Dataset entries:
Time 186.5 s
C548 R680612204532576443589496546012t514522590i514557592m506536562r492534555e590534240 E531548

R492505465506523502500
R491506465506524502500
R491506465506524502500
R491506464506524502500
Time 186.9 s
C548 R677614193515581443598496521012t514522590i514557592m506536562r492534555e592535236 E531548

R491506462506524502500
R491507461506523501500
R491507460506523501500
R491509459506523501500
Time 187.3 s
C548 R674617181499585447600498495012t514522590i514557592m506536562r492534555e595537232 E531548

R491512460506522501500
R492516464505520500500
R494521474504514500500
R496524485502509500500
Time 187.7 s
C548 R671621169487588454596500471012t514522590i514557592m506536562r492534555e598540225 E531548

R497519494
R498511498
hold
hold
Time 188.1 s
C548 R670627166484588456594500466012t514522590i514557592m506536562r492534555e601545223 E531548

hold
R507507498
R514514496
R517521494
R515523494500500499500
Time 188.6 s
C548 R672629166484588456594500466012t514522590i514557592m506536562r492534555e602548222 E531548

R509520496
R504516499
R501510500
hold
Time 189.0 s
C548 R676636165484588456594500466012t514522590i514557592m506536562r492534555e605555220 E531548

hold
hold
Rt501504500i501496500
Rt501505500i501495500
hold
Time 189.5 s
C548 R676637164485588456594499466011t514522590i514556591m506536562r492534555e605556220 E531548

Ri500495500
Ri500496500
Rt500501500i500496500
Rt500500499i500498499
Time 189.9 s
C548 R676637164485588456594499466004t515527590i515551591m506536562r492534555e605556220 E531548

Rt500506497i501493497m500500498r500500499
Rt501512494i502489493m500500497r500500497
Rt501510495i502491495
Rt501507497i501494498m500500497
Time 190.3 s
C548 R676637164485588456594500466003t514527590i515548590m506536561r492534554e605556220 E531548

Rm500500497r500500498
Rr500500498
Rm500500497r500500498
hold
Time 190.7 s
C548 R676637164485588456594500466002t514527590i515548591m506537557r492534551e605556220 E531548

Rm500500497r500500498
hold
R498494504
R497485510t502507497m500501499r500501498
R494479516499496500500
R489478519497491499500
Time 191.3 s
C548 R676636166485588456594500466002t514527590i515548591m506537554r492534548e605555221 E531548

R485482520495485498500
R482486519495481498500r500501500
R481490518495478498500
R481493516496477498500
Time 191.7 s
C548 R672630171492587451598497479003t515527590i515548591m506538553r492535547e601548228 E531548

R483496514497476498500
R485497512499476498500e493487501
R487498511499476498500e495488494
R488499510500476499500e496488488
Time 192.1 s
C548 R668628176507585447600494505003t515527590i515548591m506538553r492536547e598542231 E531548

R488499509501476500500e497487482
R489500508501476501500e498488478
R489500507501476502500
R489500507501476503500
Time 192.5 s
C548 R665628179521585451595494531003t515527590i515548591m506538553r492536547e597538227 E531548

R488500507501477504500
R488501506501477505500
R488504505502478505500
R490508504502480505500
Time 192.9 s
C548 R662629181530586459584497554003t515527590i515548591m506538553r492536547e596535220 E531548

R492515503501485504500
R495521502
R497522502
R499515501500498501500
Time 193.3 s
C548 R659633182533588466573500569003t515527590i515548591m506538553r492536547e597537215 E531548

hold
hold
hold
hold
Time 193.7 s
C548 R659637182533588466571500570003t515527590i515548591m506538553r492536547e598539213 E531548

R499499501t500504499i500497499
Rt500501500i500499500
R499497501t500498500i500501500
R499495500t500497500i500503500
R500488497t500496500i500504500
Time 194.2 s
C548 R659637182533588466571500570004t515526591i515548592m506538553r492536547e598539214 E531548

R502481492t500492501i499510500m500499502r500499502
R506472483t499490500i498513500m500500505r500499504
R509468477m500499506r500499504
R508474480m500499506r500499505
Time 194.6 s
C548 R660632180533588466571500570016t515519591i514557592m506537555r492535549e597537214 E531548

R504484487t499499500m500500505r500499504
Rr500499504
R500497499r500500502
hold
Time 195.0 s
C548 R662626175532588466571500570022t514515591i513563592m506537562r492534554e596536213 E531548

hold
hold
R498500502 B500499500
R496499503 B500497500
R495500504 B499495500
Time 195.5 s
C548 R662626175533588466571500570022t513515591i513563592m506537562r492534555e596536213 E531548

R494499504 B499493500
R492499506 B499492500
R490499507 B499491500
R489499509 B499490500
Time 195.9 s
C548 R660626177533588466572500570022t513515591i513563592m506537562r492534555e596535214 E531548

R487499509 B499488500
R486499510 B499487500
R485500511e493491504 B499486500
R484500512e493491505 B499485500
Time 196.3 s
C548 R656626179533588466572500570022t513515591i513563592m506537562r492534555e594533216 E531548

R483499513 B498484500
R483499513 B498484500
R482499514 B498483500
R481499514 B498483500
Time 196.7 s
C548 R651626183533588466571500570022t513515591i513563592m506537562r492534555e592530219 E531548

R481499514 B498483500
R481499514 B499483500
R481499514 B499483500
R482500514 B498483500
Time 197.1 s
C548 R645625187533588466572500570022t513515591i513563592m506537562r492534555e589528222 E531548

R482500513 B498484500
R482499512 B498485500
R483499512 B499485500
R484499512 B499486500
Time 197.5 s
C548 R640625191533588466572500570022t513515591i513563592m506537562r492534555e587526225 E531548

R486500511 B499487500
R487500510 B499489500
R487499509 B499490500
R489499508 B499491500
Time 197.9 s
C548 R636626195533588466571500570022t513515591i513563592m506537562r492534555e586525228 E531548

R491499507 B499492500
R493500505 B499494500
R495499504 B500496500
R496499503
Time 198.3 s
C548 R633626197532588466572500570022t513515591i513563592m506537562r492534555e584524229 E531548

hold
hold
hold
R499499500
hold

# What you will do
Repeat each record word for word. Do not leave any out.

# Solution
Time 186.5 s
C548 R680612204532576443589496546012t514522590i514557592m506536562r492534555e590534240 E531548

R492505465506523502500
R491506465506524502500
R491506465506524502500
R491506464506524502500
Time 186.9 s
C548 R677614193515581443598496521012t514522590i514557592m506536562r492534555e592535236 E531548

R491506462506524502500
R491507461506523501500
R491507460506523501500
R491509459506523501500
Time 187.3 s
C548 R674617181499585447600498495012t514522590i514557592m506536562r492534555e595537232 E531548

R491512460506522501500
R492516464505520500500
R494521474504514500500
R496524485502509500500
Time 187.7 s
C548 R671621169487588454596500471012t514522590i514557592m506536562r492534555e598540225 E531548

R497519494
R498511498
hold
hold
Time 188.1 s
C548 R670627166484588456594500466012t514522590i514557592m506536562r492534555e601545223 E531548

hold
R507507498
R514514496
R517521494
R515523494500500499500
Time 188.6 s
C548 R672629166484588456594500466012t514522590i514557592m506536562r492534555e602548222 E531548

R509520496
R504516499
R501510500
hold
Time 189.0 s
C548 R676636165484588456594500466012t514522590i514557592m506536562r492534555e605555220 E531548

hold
hold
Rt501504500i501496500
Rt501505500i501495500
hold
Time 189.5 s
C548 R676637164485588456594499466011t514522590i514556591m506536562r492534555e605556220 E531548

Ri500495500
Ri500496500
Rt500501500i500496500
Rt500500499i500498499
Time 189.9 s
C548 R676637164485588456594499466004t515527590i515551591m506536562r492534555e605556220 E531548

Rt500506497i501493497m500500498r500500499
Rt501512494i502489493m500500497r500500497
Rt501510495i502491495
Rt501507497i501494498m500500497
Time 190.3 s
C548 R676637164485588456594500466003t514527590i515548590m506536561r492534554e605556220 E531548

Rm500500497r500500498
Rr500500498
Rm500500497r500500498
hold
Time 190.7 s
C548 R676637164485588456594500466002t514527590i515548591m506537557r492534551e605556220 E531548

Rm500500497r500500498
hold
R498494504
R497485510t502507497m500501499r500501498
R494479516499496500500
R489478519497491499500
Time 191.3 s
C548 R676636166485588456594500466002t514527590i515548591m506537554r492534548e605555221 E531548

R485482520495485498500
R482486519495481498500r500501500
R481490518495478498500
R481493516496477498500
Time 191.7 s
C548 R672630171492587451598497479003t515527590i515548591m506538553r492535547e601548228 E531548

R483496514497476498500
R485497512499476498500e493487501
R487498511499476498500e495488494
R488499510500476499500e496488488
Time 192.1 s
C548 R668628176507585447600494505003t515527590i515548591m506538553r492536547e598542231 E531548

R488499509501476500500e497487482
R489500508501476501500e498488478
R489500507501476502500
R489500507501476503500
Time 192.5 s
C548 R665628179521585451595494531003t515527590i515548591m506538553r492536547e597538227 E531548

R488500507501477504500
R488501506501477505500
R488504505502478505500
R490508504502480505500
Time 192.9 s
C548 R662629181530586459584497554003t515527590i515548591m506538553r492536547e596535220 E531548

R492515503501485504500
R495521502
R497522502
R499515501500498501500
Time 193.3 s
C548 R659633182533588466573500569003t515527590i515548591m506538553r492536547e597537215 E531548

hold
hold
hold
hold
Time 193.7 s
C548 R659637182533588466571500570003t515527590i515548591m506538553r492536547e598539213 E531548

R499499501t500504499i500497499
Rt500501500i500499500
R499497501t500498500i500501500
R499495500t500497500i500503500
R500488497t500496500i500504500
Time 194.2 s
C548 R659637182533588466571500570004t515526591i515548592m506538553r492536547e598539214 E531548

R502481492t500492501i499510500m500499502r500499502
R506472483t499490500i498513500m500500505r500499504
R509468477m500499506r500499504
R508474480m500499506r500499505
Time 194.6 s
C548 R660632180533588466571500570016t515519591i514557592m506537555r492535549e597537214 E531548

R504484487t499499500m500500505r500499504
Rr500499504
R500497499r500500502
hold
Time 195.0 s
C548 R662626175532588466571500570022t514515591i513563592m506537562r492534554e596536213 E531548

hold
hold
R498500502 B500499500
R496499503 B500497500
R495500504 B499495500
Time 195.5 s
C548 R662626175533588466571500570022t513515591i513563592m506537562r492534555e596536213 E531548

R494499504 B499493500
R492499506 B499492500
R490499507 B499491500
R489499509 B499490500
Time 195.9 s
C548 R660626177533588466572500570022t513515591i513563592m506537562r492534555e596535214 E531548

R487499509 B499488500
R486499510 B499487500
R485500511e493491504 B499486500
R484500512e493491505 B499485500
Time 196.3 s
C548 R656626179533588466572500570022t513515591i513563592m506537562r492534555e594533216 E531548

R483499513 B498484500
R483499513 B498484500
R482499514 B498483500
R481499514 B498483500
Time 196.7 s
C548 R651626183533588466571500570022t513515591i513563592m506537562r492534555e592530219 E531548

R481499514 B498483500
R481499514 B499483500
R481499514 B499483500
R482500514 B498483500
Time 197.1 s
C548 R645625187533588466572500570022t513515591i513563592m506537562r492534555e589528222 E531548

R482500513 B498484500
R482499512 B498485500
R483499512 B499485500
R484499512 B499486500
Time 197.5 s
C548 R640625191533588466572500570022t513515591i513563592m506537562r492534555e587526225 E531548

R486500511 B499487500
R487500510 B499489500
R487499509 B499490500
R489499508 B499491500
Time 197.9 s
C548 R636626195533588466571500570022t513515591i513563592m506537562r492534555e586525228 E531548

R491499507 B499492500
R493500505 B499494500
R495499504 B500496500
R496499503
Time 198.3 s
C548 R633626197532588466572500570022t513515591i513563592m506537562r492534555e584524229 E531548

hold
hold
hold
R499499500
hold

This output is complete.